– Можно подумать, Мия, что ты уже все прощелкала.
– Вкурира, – щегольнула знанием русского сленга Мияко, – оставь. У кадздого своя карма, и распрата за зро никого не минуеч.
Вейдер положил ей руку на плечи, придвинулся к девушке.
– Ладно, – сказал он. – Ты права… Вроде я всякое повидал за то время, пока занимаюсь блогом, а никак не привыкну к человеческой мерзости. Каждый раз хочется порвать урода на тряпки…
– Их сама дзизнь порувет, – а про себя Мияко подумала: она повидала мерзостей намного больше. И тоже не научилась воспринимать их как данность. Обучение в селении Акайо-дзенина выработало в ней железное самообладание. Гнев, ненависть, омерзение никогда не прорывались наружу, но это не значит, что их теперь не было.
Они сидели на валуне у озера, и от камня к горизонту протянулась лунная дорожка, а небо уже светлело. Не прошло и получаса, как луна совсем побледнела на небе. Короткая летняя ночь закончилась. "Просто сидим и смотрим на озеро, и ничего больше… А я уже и от этого счастлив. Впервые встречаю девушку, с которой можно просто сидеть рядом и молчать, забыв о том, что только что рвал и метал и чуть не ринулся вышибать мозги из этого жирного подонка…"
А Мияко слагала хокку:
"Как она мала
Но как много вмещает,
Летняя белая ночь!"
"Опять в третьей строке шесть слогов вместо пяти, – девушка первой соскочила с камня, – размер у меня частенько хромает… У Харуки-сэнсэя хокку получаются лучше…"
– Пойдем в паратки, Дзеня, – сказала она, – перед рассуветом старо хородно. После додзьдя ноть прохрадная.
– Да, всегда так…
*
Дождь несколько раз за ночь прекращался, а потом снова начинал дробно выстукивать по туго натянутому полотнищу палатки. Ника, убаюканная этой мелодией, мирно проспала до девяти часов утра.
Проснулась она, когда солнце, разогнав остатки туч, зашарило лучиками по окнам в поисках лазейки, и самый проворный лучик скользнул по лицу Орловой. Молодая женщина потянулась, открыла глаза. "Вот и вся непогода… Теперь, если верить метеорологам, в ближайшие две недели осадков не будет! Безоблачное небо и плюс двадцать три градуса – что может быть лучше?"
Она быстро убрала постель, оделась, сунула ноги в кроссовки и выглянула из палатки.
Солнце стремительно подсушивало и согревало берег и деревья. Еще кое-где блестели лужи, в воздухе еще держалась дождевая прохлада, но видно было, что это ненадолго и день будет погожим и теплым.
У своей палатки снова сидел с планшетом Вадим. Он улыбнулся и кивнул Веронике. Мимо лагеря пробежали трусцой Ира и Миша. Весело гомонили у костра Лена, Катя, Ваня и Сережа. Протрусили в сторону санудобств Любаня с подругой, живо обсуждая, с чем лучше печь шарлотку – с корицей или ванилью.
Ника осмотрелась в поисках Мияко, и едва различила черноволосую голову метрах в ста от берега. Девушка плавала, ритмично загребая руками, без единого всплеска.

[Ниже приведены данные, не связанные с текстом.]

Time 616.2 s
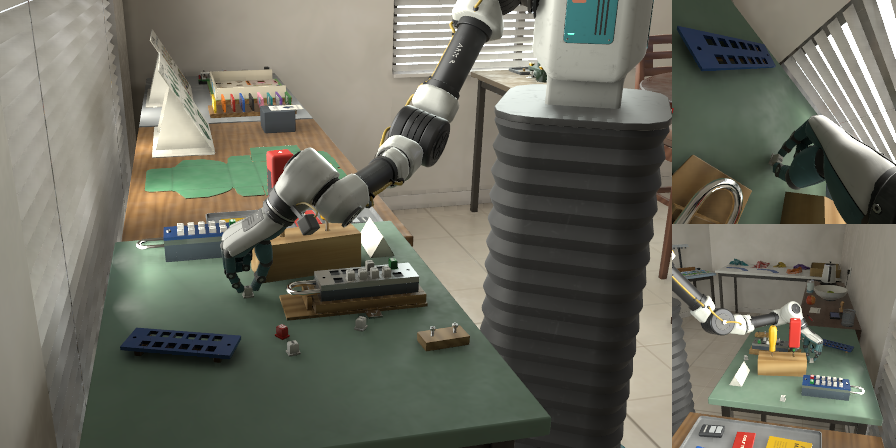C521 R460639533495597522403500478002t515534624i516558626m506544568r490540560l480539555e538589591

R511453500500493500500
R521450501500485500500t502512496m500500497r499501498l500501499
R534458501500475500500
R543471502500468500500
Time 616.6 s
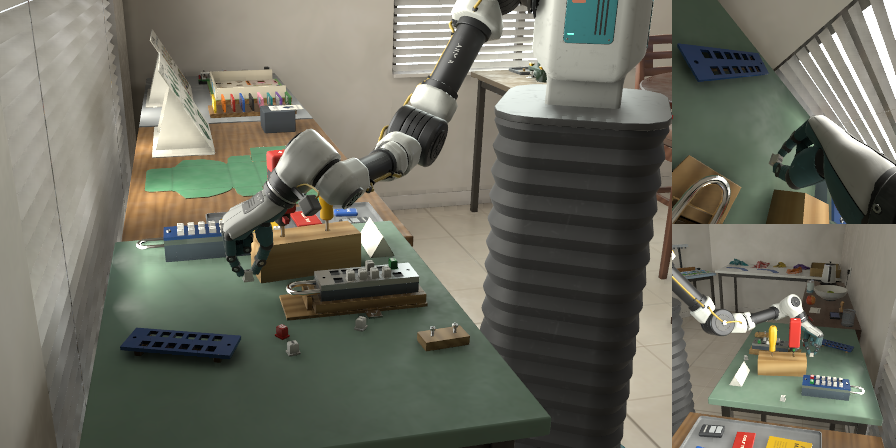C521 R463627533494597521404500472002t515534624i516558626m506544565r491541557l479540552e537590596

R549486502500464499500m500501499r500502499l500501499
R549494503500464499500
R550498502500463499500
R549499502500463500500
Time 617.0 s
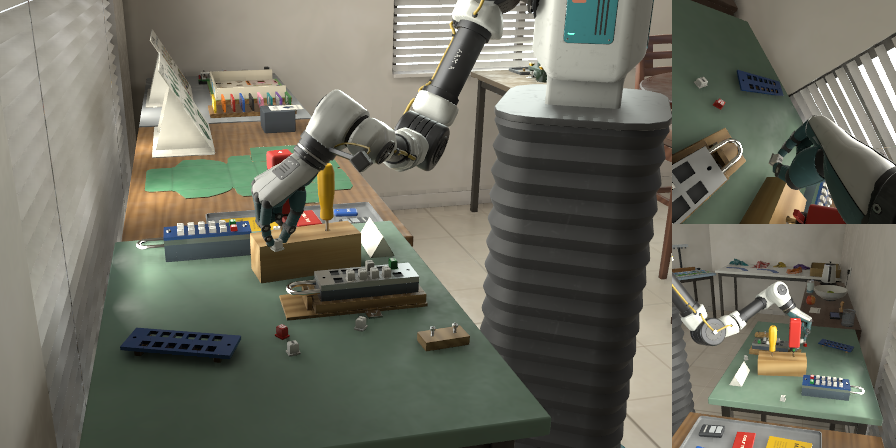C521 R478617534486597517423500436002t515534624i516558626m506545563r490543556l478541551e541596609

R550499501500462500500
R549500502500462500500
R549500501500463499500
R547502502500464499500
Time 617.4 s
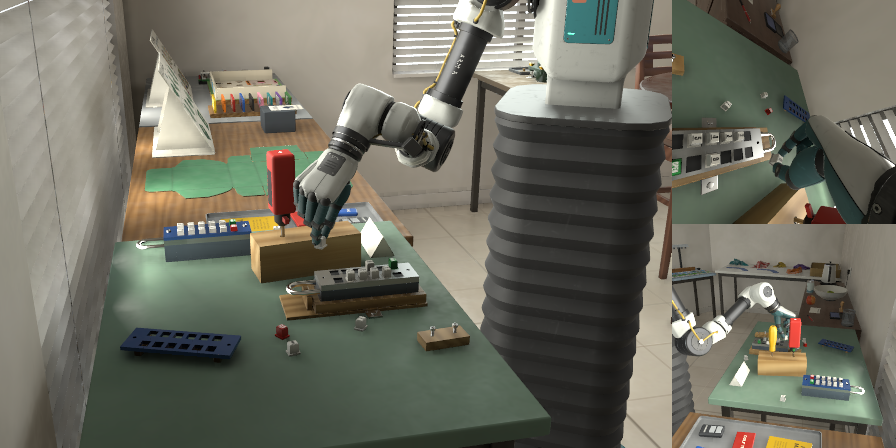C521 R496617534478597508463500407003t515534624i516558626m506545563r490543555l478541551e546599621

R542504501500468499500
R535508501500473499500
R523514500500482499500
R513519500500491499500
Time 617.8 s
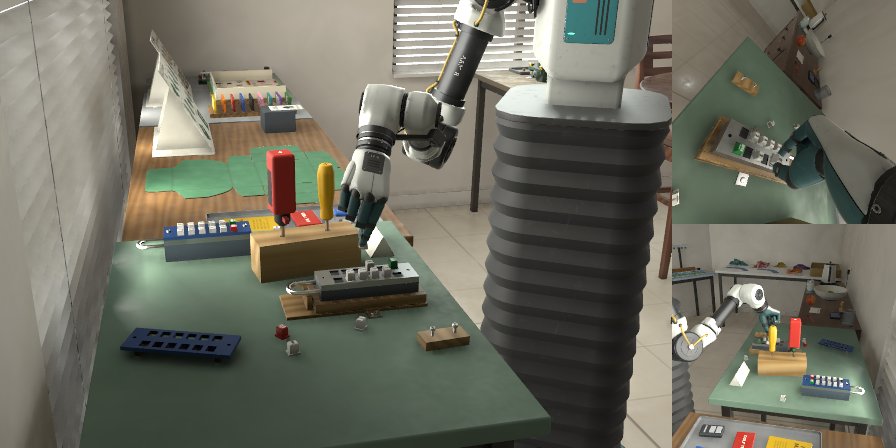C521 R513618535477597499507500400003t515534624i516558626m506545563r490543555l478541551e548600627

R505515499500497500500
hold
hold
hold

А у кострища, общего для трех палаток, курил Женя, и по его лицу Ника поняла, что блогер хочет о чем-то с ней поговорить.
– Что – опять наш сосед дает гастроли? – спросила она. В кострище уже были аккуратно сложены подготовленные для растопки дрова. Ника сунула под поленья таблетку для разжигания костров, щелкнула зажигалкой.
– Опять он, – ответил Вейдер. – Я выходил ночью, чтобы запилить видосик под дождем…
Вейдер поведал, как толстяку бросили в окошко палатки записку, какова была реакция соседа, и показал скомканный и разглаженный листок, убранный в прозрачный файл.
– Естественно, я решил узнать, кто такая Лиза Кокина из Тихвина, – заключил Женя, – так вот, похоже, что этот душнила – Егор Болдырев, который четыре года назад протаранил "скорую" в Тихвине и откосил от уголовного дела.